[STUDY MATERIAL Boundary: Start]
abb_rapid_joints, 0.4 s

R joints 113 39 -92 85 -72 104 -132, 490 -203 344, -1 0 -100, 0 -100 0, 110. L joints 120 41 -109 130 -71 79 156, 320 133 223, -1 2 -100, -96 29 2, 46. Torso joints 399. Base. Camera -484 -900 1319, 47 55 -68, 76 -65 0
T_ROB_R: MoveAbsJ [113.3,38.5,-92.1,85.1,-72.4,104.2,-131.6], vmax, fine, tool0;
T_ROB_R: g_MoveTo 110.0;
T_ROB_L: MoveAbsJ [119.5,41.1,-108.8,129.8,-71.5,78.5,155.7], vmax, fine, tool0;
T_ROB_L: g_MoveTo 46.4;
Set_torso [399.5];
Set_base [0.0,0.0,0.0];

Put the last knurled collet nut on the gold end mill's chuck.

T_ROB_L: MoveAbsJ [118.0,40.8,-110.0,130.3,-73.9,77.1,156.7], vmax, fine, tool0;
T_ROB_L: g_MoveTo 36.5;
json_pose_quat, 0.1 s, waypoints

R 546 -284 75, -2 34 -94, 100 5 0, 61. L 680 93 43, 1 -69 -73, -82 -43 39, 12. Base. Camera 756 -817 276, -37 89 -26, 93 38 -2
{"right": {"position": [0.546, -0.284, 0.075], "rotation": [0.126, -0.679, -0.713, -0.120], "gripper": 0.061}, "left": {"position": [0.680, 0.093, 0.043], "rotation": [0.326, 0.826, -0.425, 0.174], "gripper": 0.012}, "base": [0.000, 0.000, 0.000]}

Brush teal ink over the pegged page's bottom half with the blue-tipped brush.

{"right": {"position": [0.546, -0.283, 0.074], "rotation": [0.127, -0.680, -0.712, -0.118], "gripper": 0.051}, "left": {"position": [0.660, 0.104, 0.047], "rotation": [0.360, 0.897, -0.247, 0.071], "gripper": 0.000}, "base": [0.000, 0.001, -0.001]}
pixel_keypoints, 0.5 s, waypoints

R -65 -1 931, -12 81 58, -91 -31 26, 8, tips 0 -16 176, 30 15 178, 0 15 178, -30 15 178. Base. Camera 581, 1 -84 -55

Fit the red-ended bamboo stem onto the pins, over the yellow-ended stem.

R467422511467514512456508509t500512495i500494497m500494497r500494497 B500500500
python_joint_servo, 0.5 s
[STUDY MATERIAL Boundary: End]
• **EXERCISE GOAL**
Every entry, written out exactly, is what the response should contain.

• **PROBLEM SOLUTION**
abb_rapid_joints, 0.4 s

R joints 113 39 -92 85 -72 104 -132, 490 -203 344, -1 0 -100, 0 -100 0, 110. L joints 120 41 -109 130 -71 79 156, 320 133 223, -1 2 -100, -96 29 2, 46. Torso joints 399. Base. Camera -484 -900 1319, 47 55 -68, 76 -65 0
T_ROB_R: MoveAbsJ [113.3,38.5,-92.1,85.1,-72.4,104.2,-131.6], vmax, fine, tool0;
T_ROB_R: g_MoveTo 110.0;
T_ROB_L: MoveAbsJ [119.5,41.1,-108.8,129.8,-71.5,78.5,155.7], vmax, fine, tool0;
T_ROB_L: g_MoveTo 46.4;
Set_torso [399.5];
Set_base [0.0,0.0,0.0];

Put the last knurled collet nut on the gold end mill's chuck.

T_ROB_L: MoveAbsJ [118.0,40.8,-110.0,130.3,-73.9,77.1,156.7], vmax, fine, tool0;
T_ROB_L: g_MoveTo 36.5;
json_pose_quat, 0.1 s, waypoints

R 546 -284 75, -2 34 -94, 100 5 0, 61. L 680 93 43, 1 -69 -73, -82 -43 39, 12. Base. Camera 756 -817 276, -37 89 -26, 93 38 -2
{"right": {"position": [0.546, -0.284, 0.075], "rotation": [0.126, -0.679, -0.713, -0.120], "gripper": 0.061}, "left": {"position": [0.680, 0.093, 0.043], "rotation": [0.326, 0.826, -0.425, 0.174], "gripper": 0.012}, "base": [0.000, 0.000, 0.000]}

Brush teal ink over the pegged page's bottom half with the blue-tipped brush.

{"right": {"position": [0.546, -0.283, 0.074], "rotation": [0.127, -0.680, -0.712, -0.118], "gripper": 0.051}, "left": {"position": [0.660, 0.104, 0.047], "rotation": [0.360, 0.897, -0.247, 0.071], "gripper": 0.000}, "base": [0.000, 0.001, -0.001]}
pixel_keypoints, 0.5 s, waypoints

R -65 -1 931, -12 81 58, -91 -31 26, 8, tips 0 -16 176, 30 15 178, 0 15 178, -30 15 178. Base. Camera 581, 1 -84 -55

Fit the red-ended bamboo stem onto the pins, over the yellow-ended stem.

R467422511467514512456508509t500512495i500494497m500494497r500494497 B500500500
python_joint_servo, 0.5 s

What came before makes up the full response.